Minimal Todo List Part 2

In lesson 4 we finish building out our Minimal Todo List project, adding the ability to add new todos, create new lists with arbitrary columns, save lists to .csv files. As with the previous lesson, a major portion of the project was manipulating lists and maps with the Enum module and handling file and user IO. If you haven't seen it yet, definitely check out part 1!

(Source code available for premium members)

Building out more user commands

As explained in the previous episode, our Todo List app runs in a loop that alternately asks the user to enter a commands and executes those commands. Each top level function takes application state as a parameter called data and each one calls get_command, passing in a new (or possibly unchanged) application state.

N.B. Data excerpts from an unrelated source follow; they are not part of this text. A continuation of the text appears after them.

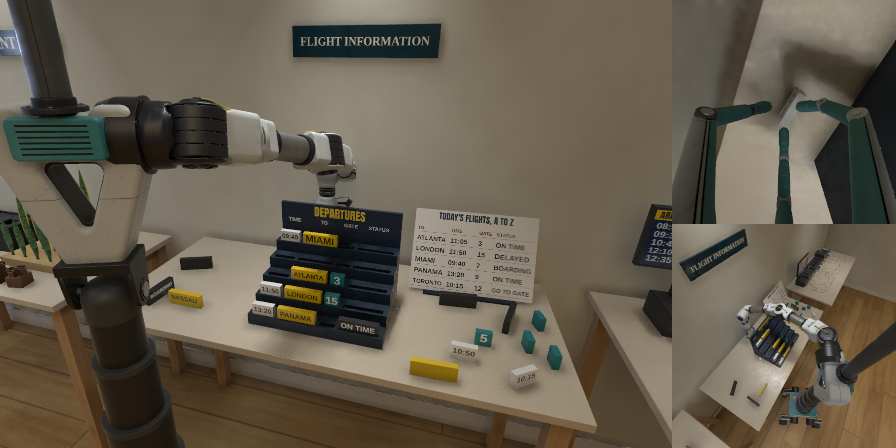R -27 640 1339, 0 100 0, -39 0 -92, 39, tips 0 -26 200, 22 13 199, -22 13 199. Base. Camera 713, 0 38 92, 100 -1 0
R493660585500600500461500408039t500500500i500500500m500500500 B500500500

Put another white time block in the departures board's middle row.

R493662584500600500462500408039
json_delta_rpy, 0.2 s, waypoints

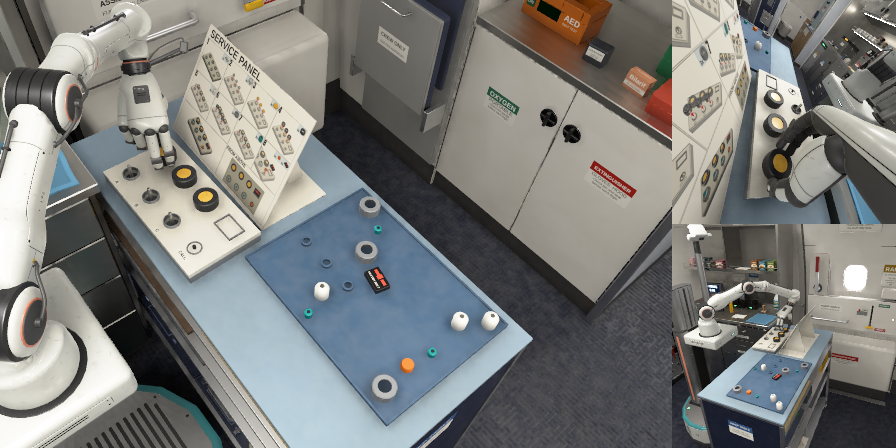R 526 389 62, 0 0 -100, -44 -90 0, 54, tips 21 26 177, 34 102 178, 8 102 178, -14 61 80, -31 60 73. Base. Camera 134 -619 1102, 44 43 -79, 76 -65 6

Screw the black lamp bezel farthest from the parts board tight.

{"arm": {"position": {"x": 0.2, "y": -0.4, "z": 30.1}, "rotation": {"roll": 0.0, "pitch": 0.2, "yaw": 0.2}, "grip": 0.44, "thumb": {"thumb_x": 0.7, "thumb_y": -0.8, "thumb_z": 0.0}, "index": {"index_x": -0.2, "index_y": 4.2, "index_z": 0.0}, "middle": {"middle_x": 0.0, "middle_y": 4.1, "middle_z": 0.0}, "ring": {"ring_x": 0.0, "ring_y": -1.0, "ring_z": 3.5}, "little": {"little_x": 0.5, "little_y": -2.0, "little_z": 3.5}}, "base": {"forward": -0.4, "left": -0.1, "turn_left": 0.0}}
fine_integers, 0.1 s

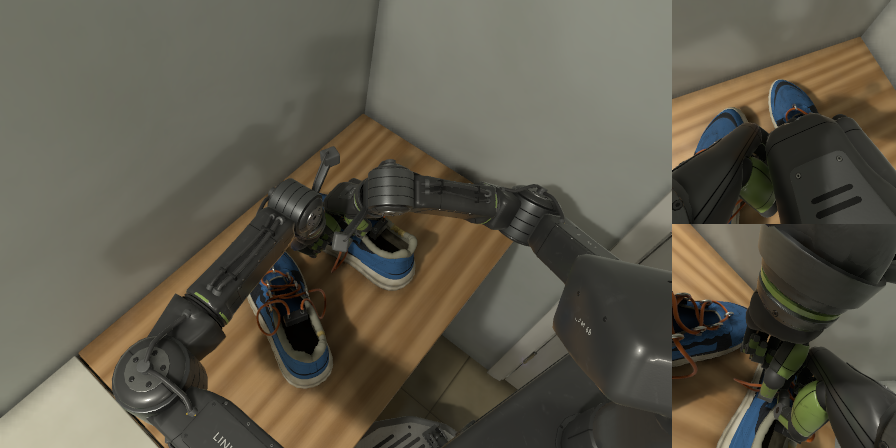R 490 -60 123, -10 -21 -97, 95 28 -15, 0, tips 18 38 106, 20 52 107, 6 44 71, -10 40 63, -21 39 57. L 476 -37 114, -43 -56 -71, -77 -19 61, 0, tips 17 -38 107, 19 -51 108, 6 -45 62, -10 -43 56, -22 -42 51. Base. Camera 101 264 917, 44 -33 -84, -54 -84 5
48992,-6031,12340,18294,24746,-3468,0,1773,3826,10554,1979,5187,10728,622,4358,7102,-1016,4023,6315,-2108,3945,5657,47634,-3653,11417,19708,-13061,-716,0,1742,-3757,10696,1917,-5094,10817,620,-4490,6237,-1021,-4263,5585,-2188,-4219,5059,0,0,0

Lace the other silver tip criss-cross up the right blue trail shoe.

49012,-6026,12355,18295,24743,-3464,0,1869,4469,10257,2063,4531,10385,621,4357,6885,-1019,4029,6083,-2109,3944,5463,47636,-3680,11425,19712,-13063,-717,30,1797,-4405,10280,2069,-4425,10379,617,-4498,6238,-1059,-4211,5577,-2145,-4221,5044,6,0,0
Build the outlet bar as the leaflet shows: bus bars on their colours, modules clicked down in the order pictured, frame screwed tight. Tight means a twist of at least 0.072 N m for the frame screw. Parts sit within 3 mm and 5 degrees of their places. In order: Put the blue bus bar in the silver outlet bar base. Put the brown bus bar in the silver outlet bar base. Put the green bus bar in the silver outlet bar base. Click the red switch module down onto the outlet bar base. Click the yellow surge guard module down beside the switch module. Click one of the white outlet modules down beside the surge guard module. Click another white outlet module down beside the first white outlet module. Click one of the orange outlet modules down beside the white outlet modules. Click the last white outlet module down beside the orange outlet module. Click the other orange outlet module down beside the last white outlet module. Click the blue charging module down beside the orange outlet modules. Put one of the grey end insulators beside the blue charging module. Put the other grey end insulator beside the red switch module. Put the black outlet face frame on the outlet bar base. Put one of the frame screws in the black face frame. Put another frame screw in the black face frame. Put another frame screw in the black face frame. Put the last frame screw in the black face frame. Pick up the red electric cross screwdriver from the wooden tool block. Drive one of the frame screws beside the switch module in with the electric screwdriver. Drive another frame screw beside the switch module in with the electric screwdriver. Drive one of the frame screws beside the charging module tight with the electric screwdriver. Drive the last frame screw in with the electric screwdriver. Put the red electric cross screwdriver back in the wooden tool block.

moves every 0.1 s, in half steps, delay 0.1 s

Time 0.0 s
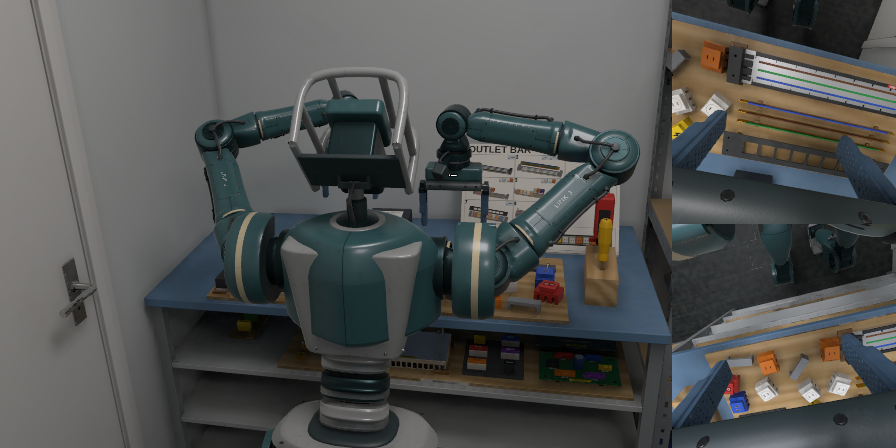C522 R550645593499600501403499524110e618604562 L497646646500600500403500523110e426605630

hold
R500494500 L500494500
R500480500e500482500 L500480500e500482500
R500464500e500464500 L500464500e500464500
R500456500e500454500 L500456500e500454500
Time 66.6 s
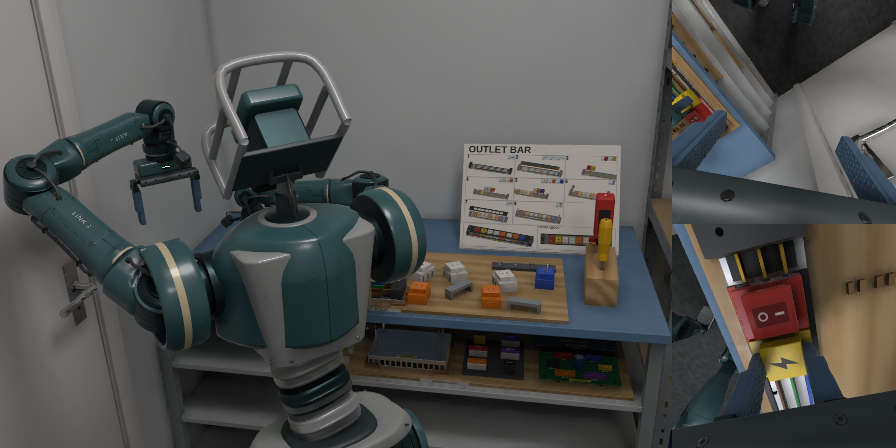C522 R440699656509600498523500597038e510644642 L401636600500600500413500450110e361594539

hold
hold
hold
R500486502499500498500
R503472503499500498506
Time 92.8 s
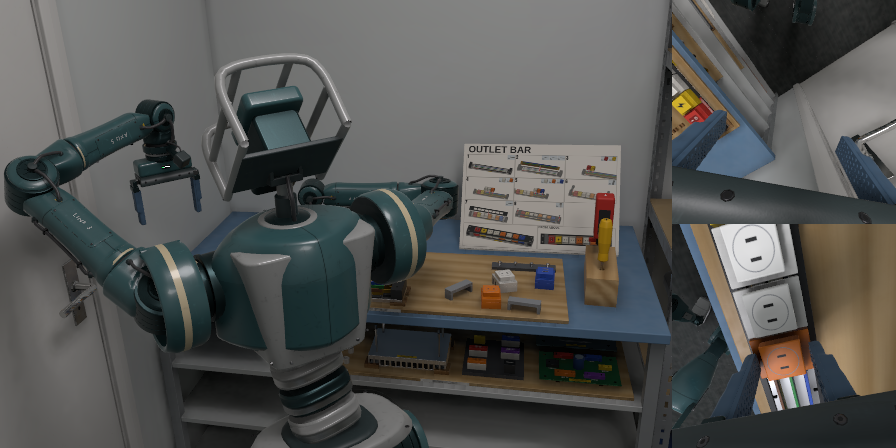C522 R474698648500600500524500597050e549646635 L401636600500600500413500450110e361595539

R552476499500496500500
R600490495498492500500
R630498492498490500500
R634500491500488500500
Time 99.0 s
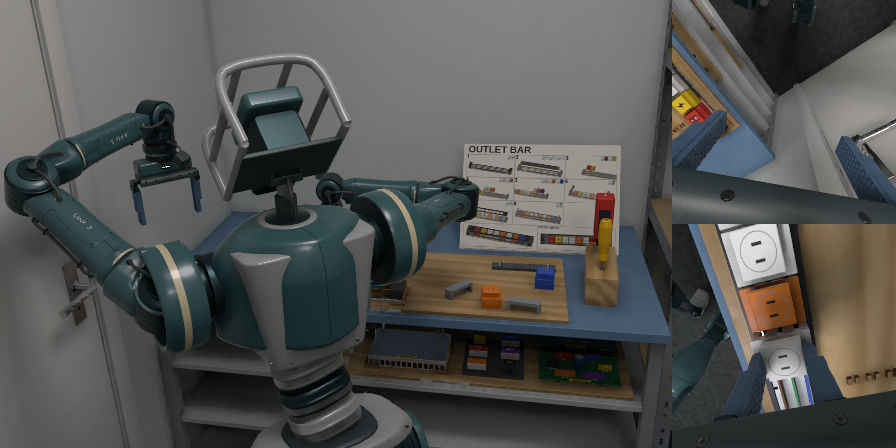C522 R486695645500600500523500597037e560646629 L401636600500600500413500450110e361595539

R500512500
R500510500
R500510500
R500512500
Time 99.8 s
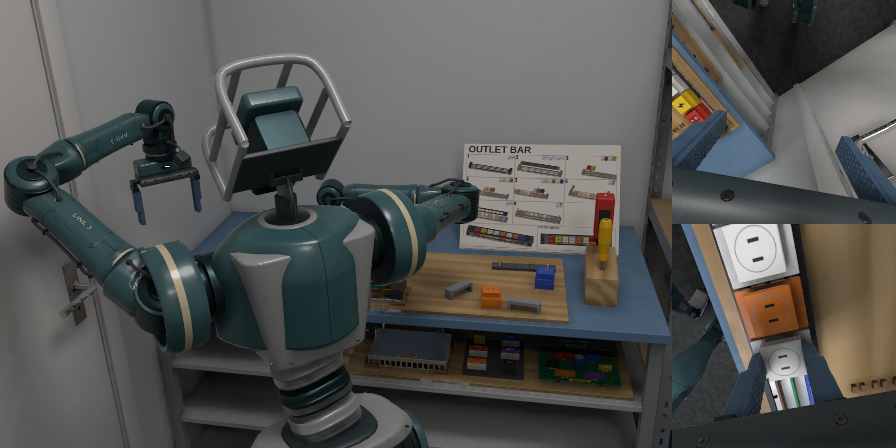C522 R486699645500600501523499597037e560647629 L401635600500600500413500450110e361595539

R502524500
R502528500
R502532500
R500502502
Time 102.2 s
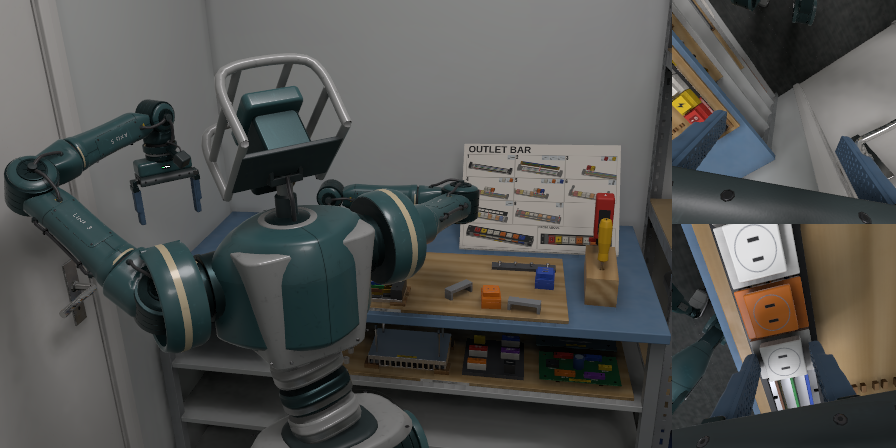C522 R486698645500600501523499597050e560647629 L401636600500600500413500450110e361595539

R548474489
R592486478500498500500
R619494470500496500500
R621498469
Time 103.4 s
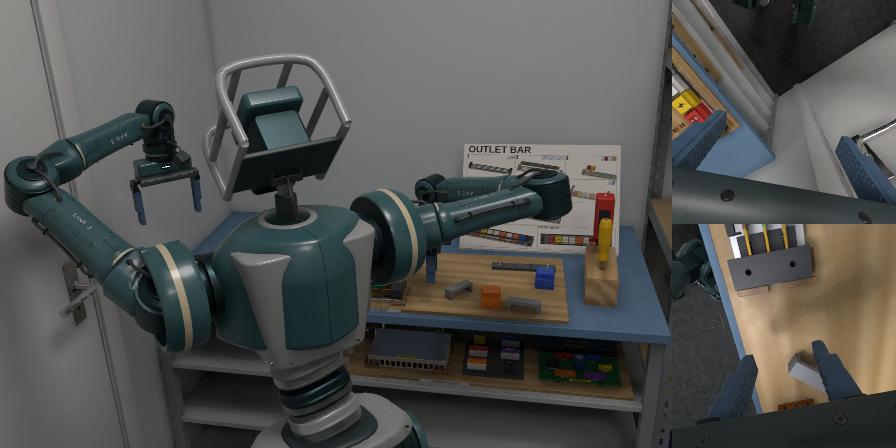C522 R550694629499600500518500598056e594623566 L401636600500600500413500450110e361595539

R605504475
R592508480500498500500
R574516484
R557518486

add_todo: Lets user add a new todo item. We'll make this function a simple pipeline of actions as follows:

  • get the name of the new todo from the user
  • get the names of the column headers
  • query the user to enter a value for each field (using the header names and a field_from_user helper)
  • create a new todo from the name and field values the user has entered
  • use Map.merge to get a new application state that includes our new todo along with the previous data
  • call get_command with the new data to get the user's next action

get_fields: A helper to get the column headers out of our application data. E.g. ["name", "priority", "completed"]

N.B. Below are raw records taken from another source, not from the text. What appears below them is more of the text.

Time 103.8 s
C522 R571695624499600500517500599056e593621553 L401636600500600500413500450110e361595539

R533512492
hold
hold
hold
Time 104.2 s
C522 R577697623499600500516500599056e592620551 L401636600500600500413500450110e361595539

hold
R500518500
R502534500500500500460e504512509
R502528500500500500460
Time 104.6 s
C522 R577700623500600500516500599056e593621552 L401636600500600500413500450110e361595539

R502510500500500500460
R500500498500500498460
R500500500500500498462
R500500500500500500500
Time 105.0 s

get_item_name: A helper used by add_todo. It uses IO.gets to ask the user what to name the todo, then it checks the application data to see if any todos already have that name. If the name is used, prompt the user again, if not, return the name.

prepare_csv: A helper used by save_csv to generate a csv form of our application data, which is an Elixir Map. It uses get_fields to the the name of our headers, then maps over our data, using the field names as keys to extract each row. Next it joins items within each row with commas and joins the rows themselves with newlines to make one long string that represents the entire .csv. Streaming functions could be used here, but we're not worried about the scalability of our command-line todo list.

save_csv: A function to write our application data to a .csv file. It asks the user the name of the .csv file, then it calls prepare_csv to generate a binary (i.e. "string") of the the app state and finally it uses File.write to save the file to disk.

Adding an option when starting (29:55)

Since the application always asks for a todo upon starting, it isn't actually possible to create a new .csv except by first loading data from another one! To fix this we need to ask users upon start if they'd like to create a new .csv. If they respond no, then we'll just use our existing logic, but if they answer yes, then we need to do a bit more work.

Minimal Todo is flexible about what fields go into todos. Users can choose whether they want todos with only "title" and "completed" fields or maybe other fields like "assigned to", "urgency", etc. Consequently, for an entirely new .csv file, we need to ask the user what fields they want their todos to have. To handle that we need a few more helper functions.

create_header: Takes a list of field titles as input, and asks the user to enter another field. If the user doesn't enter anything, the existing headers are returned. If the user does enter a new field, it recursively calls create_header, passing in the new header prepended to the list of existing headers.

create_headers: Gives the user instructions to enter field names one by one and followed by an empty line when done, and then calls create_header with an empty list. Returns a list of all the field names a user has chosen to input.

create_initial_todo: As with a normal add_todo, create_initial_todo asks the user the name of their todo and and the value of each todo field. However since it's a new todo and the no file has been loaded, it first calls create_headers to query the user what fields will be in this (and all subsequent) todos. Returns a map containing this single todo as application state.

With these helpers in place, our start function only needs to call create_initial_todo |> get_command() in the case where the user chooses to create a new .csv, and load_csv() when they choose not to.

Conclusion and Challenge 4

This is a fairly comprehensive todo app considering it's only 160 some lines of code and doesn't rely on mix or any external dependencies. Users can load their todo lists from .csv files, add or remove todos and then save them. They can also create, build and save entirely new todo lists with arbitrary field names.

The challenge this time is to do the following:

  1. Write an Elixir function that finds the 45th Fibonacci number
  2. Look at the Elixir docs for new DateTime and figure out how to time your function!